Sydney flooding image from ABC News’ Oscar Coleman.

As we explained yesterday, the Insurance Council of Australia (ICA) pegged the losses from this latest catastrophe to beset Australia during its summer at A$677 million, based on claims as of March 23rd.

The Australian East Coast Low event struck the country from 5th to 13th February 2020, mainly impacting the Australian east coast states of New South Wales and Queensland.

Based on property market loss data collected from insurers, PERILS said the insured loss from the storm, rainfall and flooding event is preliminarily estimated to be A$794 million.

This catastrophe loss came on the heels of the the insurance and reinsurance market loss from bushfires that burnt across Australia in late 2019 into early 2020 which has now passed A$2 billion and the industry loss from severe hailstorms that struck the southeastern region of Australia in January which has reached A$1.2 billion.

In total, the ICA estimates summer catastrophe insurer losses as reaching more than A$4.6 billion, with some sources saying this will now be above A$5 billion.

PERILS explained that the February 2020 east coast low was “A long low-pressure trough extending inland along the Australian east coast. This low-pressure trough drew in moisture from the Tasman Sea which was warmer than usual, particularly off Sydney. The result was very intense rainfall from early to mid- February 2020 leading to flash and river flooding.
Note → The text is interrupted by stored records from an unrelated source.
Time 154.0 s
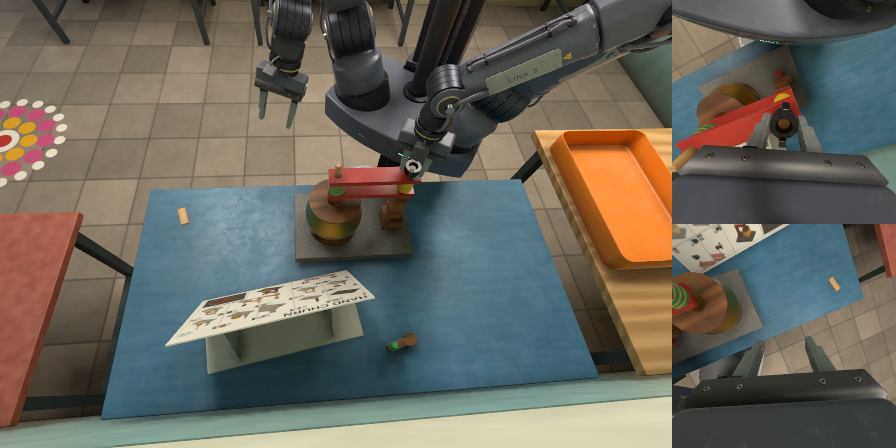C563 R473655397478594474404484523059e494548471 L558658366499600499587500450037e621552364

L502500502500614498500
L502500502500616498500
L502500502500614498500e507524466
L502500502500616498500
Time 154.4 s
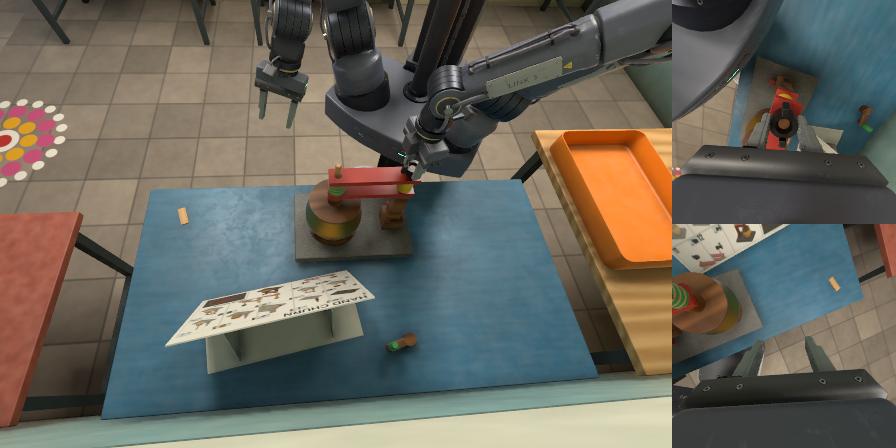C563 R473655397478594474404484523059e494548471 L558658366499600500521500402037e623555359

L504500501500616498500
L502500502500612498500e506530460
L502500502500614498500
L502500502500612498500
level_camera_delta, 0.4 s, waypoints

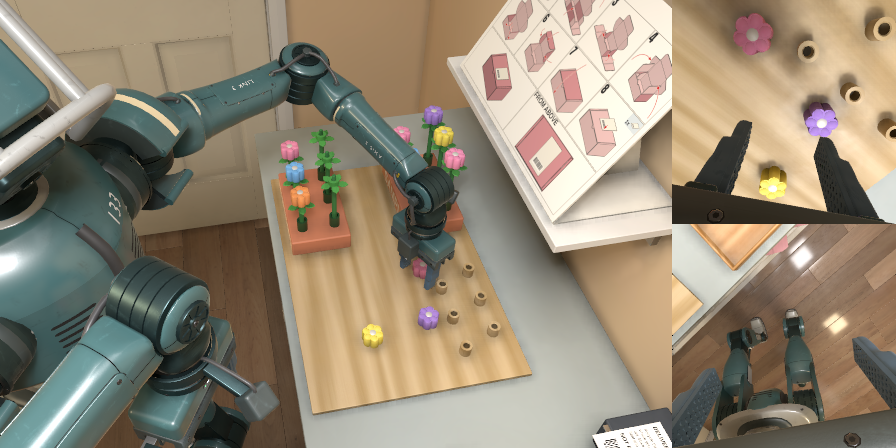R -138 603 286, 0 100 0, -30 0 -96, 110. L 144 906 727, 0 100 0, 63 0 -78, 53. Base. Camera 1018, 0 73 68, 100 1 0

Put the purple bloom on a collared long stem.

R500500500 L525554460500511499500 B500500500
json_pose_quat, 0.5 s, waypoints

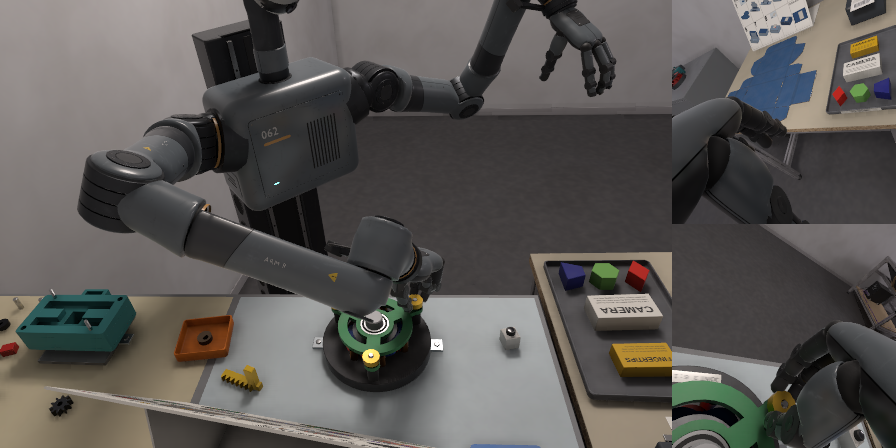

The rainfall was accompanied by strong winds on 9 February as well as storm surge and high waves. In combination, these weather features caused widespread damage along the coastal areas of South East Queensland and New South Wales.”

The industry loss from the event is the third largest seen for an east coast low storm system in Australia, PERILS explained.

It is surpassed only by an East Coast Low of June 2007 (estimated at A$2.4bn as-if-today) and April 2015 (estimated at A$1.2bn as-if-today).

Darryl Pidcock, Head of PERILS Asia-Pacific, commented: “The summer of Cat events continued with the East Coast Low event following the Australian bushfires and hailstorms. With a combination of heavy rainfall, strong wind gusts and storm surge, considerable insurance losses were experienced. Whilst the East Coast Low caused significant property damage, the heavy rainfall refilled water catchment areas as well as bringing relief to many bushfire and drought-affected rural areas.”

Recent catastrophes in Australia have impacted some insurance-linked securities (ILS) positions, with ILS fund manager Twelve Capital saying one private ILS contract it had underwritten was exposed to potential losses from the bushfires, while retrocession manager Markel CATCo said the Australian bushfire disaster has caused some capital to be trapped within its listed retrocessional reinsurance investment fund strategy.